Ce qui se passa ensuite fut très confus dans son esprit. Les bribes d'ascenseur se mélangeaient à celles du bus qu'il avait sûrement pris pour se rendre à l'hôpital. Le monde semblait tourner en accéléré et Caïn avait l'impression d'être bloqué sur le ralenti. Il se trompa trois fois d'arrêt avant d'arriver enfin au CHU.
- Où est Lucie ?
- Bonjour monsieur vous cherchez quelqu'un ?
- Oui. Bonjour. Lucie Delambre.
- Nous n'avons personne de ce nom là, monsieur.
- Et … pour Julie Delarme ? Elle vient d'avoir un accident.
- Service de réanimation. Ce sera au bout du couloir …
Mais Caïn filait déjà vaguement dans la direction que l'hôtesse lui avait désigné du bras. Une fois qu'il eut trouvé la bonne porte il serait rentré si un interne n'avait pas percé son jeu et ne le surveillait pas du coin de l’œil.

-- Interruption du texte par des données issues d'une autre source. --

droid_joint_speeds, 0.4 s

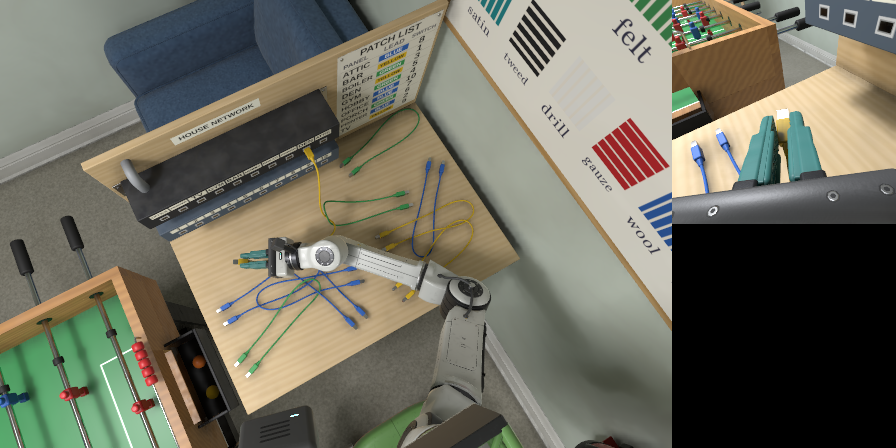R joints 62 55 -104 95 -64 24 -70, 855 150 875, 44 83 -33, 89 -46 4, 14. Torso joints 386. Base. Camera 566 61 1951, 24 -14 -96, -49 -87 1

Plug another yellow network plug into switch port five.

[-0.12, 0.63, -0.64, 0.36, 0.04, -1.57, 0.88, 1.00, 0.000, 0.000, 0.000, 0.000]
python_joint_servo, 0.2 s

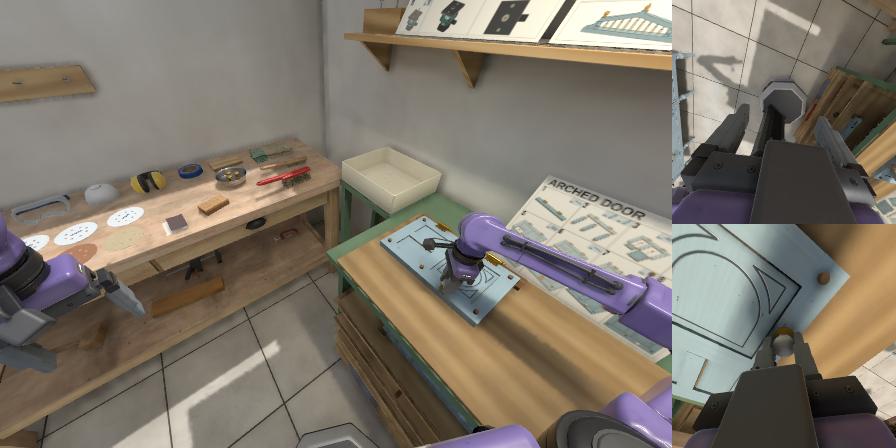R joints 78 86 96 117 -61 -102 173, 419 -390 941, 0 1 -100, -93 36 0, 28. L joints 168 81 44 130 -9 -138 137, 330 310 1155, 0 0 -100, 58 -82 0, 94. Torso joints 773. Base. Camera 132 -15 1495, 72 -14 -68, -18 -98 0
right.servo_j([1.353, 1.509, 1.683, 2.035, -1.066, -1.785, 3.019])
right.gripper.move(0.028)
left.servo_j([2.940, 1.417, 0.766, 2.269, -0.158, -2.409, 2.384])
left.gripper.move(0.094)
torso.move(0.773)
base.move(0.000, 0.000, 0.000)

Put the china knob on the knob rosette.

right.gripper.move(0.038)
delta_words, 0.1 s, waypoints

Tout le temps qu'il attendit le capitaine ne parvenait à penser à rien d'autre qu'à l'image de Lucie gisant à terre. D'autres flashs lui venaient parfois aussi. Un coup de feu. Lucie qui s'effondrait dans ses bras … Caïn n'y tenait plus. Pourquoi l'avait-il retrouvé si c'était pour l'envoyer encore plus loin de lui ?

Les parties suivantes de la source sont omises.